Genital Plastic Surgery and the Production of the Sexed Female Subject By Karen McNamara

For decades, American women have turned to plastic surgery to make their breasts larger, their stomachs flatter, and their thighs smoother. Recently, more and more of them also want their vaginal openings tighter and their labia smaller. Although no official data are available on how many of these procedures are performed annually, industry experts estimate that plastic surgery of the female genitals is the fastest-growing area of plastic surgery in the United States. How should cultural critics interpret this phenomenon? One useful approach to examining this trend is to consider it as evidence of Judith Butler’s theory that gender actually produces sexed bodies. From this perspective, how might genital plastic surgery serve to transform the bodies of women into “properly sexed” female subjects that are better suited to meet the criteria of the label “woman” under the heterosexual imperative?

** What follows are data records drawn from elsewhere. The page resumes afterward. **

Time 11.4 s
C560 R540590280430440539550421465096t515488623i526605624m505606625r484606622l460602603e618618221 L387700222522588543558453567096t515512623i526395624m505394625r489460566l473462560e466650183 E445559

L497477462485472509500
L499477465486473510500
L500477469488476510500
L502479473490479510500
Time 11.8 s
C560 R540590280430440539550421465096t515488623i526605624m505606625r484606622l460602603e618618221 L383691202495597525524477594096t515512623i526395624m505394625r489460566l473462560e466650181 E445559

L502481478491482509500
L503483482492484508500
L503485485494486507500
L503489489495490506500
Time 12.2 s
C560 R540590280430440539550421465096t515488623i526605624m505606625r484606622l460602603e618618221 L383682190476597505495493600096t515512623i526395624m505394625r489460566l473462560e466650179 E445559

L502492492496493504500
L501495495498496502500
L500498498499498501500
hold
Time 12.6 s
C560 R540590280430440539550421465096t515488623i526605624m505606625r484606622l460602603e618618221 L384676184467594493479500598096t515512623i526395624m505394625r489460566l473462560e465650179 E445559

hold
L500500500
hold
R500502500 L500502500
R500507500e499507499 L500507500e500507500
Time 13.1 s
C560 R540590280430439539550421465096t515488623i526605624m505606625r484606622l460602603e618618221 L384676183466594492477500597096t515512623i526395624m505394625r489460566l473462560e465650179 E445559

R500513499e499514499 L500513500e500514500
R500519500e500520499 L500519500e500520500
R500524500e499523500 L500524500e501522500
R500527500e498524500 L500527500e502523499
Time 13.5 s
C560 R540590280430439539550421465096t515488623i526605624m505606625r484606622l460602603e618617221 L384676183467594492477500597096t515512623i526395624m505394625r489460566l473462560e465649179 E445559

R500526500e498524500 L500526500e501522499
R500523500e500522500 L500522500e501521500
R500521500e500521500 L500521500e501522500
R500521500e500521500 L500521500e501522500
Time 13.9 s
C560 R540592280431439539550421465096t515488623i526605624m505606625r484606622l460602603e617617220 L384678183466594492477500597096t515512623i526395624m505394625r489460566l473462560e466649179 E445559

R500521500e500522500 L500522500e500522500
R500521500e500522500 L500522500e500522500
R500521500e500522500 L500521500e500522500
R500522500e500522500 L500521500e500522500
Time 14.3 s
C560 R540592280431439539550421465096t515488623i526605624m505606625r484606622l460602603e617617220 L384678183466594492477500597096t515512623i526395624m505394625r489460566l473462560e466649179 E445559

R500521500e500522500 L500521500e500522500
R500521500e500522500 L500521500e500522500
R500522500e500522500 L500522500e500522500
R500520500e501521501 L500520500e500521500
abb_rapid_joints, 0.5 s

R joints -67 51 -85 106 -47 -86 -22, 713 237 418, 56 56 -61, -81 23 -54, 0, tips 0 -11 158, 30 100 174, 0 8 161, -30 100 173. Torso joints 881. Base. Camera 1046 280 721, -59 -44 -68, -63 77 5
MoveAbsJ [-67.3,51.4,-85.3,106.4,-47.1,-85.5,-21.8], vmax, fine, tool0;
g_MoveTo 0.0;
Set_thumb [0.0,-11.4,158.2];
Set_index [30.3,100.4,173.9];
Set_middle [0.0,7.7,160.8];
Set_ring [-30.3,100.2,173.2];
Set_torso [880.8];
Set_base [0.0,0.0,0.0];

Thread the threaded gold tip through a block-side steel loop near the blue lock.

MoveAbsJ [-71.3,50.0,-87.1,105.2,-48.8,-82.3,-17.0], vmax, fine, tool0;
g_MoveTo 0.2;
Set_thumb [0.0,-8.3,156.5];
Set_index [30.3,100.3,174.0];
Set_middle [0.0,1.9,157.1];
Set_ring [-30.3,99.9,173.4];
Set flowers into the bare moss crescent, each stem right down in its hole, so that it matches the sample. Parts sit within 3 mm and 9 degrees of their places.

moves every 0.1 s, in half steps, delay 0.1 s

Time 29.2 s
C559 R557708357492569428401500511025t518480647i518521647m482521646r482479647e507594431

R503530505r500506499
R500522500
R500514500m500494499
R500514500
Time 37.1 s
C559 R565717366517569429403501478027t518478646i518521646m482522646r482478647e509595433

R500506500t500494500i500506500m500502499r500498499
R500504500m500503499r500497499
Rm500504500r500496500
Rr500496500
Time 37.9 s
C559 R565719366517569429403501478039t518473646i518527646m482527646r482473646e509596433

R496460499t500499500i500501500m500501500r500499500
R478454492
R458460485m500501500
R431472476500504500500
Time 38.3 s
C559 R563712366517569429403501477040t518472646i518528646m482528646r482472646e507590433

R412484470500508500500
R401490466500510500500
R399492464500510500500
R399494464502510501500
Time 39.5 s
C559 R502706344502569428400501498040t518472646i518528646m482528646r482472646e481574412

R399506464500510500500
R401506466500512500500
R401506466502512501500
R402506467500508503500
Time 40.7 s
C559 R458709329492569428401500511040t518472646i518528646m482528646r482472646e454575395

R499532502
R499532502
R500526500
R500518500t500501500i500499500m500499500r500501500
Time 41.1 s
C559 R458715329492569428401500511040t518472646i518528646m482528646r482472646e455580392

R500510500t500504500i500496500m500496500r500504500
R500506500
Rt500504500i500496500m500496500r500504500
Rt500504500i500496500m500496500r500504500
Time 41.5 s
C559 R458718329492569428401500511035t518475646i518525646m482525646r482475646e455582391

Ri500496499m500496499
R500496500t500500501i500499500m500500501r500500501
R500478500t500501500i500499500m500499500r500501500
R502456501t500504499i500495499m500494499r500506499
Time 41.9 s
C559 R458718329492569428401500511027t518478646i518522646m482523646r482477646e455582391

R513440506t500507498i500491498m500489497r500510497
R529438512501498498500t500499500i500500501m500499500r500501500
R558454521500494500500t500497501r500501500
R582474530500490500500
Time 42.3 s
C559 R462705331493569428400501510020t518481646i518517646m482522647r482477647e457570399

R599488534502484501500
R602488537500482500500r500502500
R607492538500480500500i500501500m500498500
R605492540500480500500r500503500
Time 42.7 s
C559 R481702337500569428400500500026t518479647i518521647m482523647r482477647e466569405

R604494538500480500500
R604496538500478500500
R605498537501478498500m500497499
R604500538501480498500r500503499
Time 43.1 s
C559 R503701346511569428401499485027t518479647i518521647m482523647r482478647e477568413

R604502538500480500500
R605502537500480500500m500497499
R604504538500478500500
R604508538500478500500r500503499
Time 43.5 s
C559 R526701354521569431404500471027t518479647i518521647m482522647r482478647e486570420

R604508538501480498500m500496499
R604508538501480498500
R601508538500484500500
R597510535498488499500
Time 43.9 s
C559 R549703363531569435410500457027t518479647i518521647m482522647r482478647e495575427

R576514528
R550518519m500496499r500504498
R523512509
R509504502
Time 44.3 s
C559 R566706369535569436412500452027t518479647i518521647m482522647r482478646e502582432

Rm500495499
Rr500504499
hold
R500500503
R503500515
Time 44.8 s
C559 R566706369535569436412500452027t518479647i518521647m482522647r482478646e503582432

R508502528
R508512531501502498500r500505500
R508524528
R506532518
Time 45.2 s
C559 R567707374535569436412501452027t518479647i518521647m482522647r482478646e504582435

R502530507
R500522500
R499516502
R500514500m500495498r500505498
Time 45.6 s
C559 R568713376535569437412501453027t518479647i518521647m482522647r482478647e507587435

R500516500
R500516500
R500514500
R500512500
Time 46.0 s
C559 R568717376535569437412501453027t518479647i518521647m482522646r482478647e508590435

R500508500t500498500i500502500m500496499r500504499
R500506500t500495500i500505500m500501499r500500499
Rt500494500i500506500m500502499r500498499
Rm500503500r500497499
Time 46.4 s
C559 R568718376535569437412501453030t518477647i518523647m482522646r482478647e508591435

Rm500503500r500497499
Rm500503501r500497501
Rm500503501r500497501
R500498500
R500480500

In Gender Trouble, first published in 1990, Butler radically challenges the long-held idea that gender is a social construct that imprints itself upon stable, “natural,” sexed bodies. Conventional thinking presumes that gender, particularly the myriad of ways in which people “perform” their role as a man or a woman, is an effect of having one of two kinds of sexed bodies. Butler’s work inverts this assumption, demonstrating how sex is actually a gendered category. As such, gender is therefore a cause rather than an effect, and the mark of gender brings the sexed body “into being” . Butler emphasizes how sexed bodies are created toward a particular end: normative heterosexuality. In Bodies That Matter, published three years after Gender Trouble, Butler continues her investigation of this topic:
The regulatory norms of ‘sex’ work in a performative fashion to constitute the materiality of bodies and, more specifically, to materialize the body’s sex, to materialize sexual difference in the service of the consolidation of the heterosexual imperative. Recognizing Butler’s understanding of the body as a discursive construct, one can begin to consider how even those born with the sexual organs of a female might determine that, nonetheless, they do not “measure up.” Simply having a vagina, it seems, may not be sufficient qualification for membership in the category “woman.”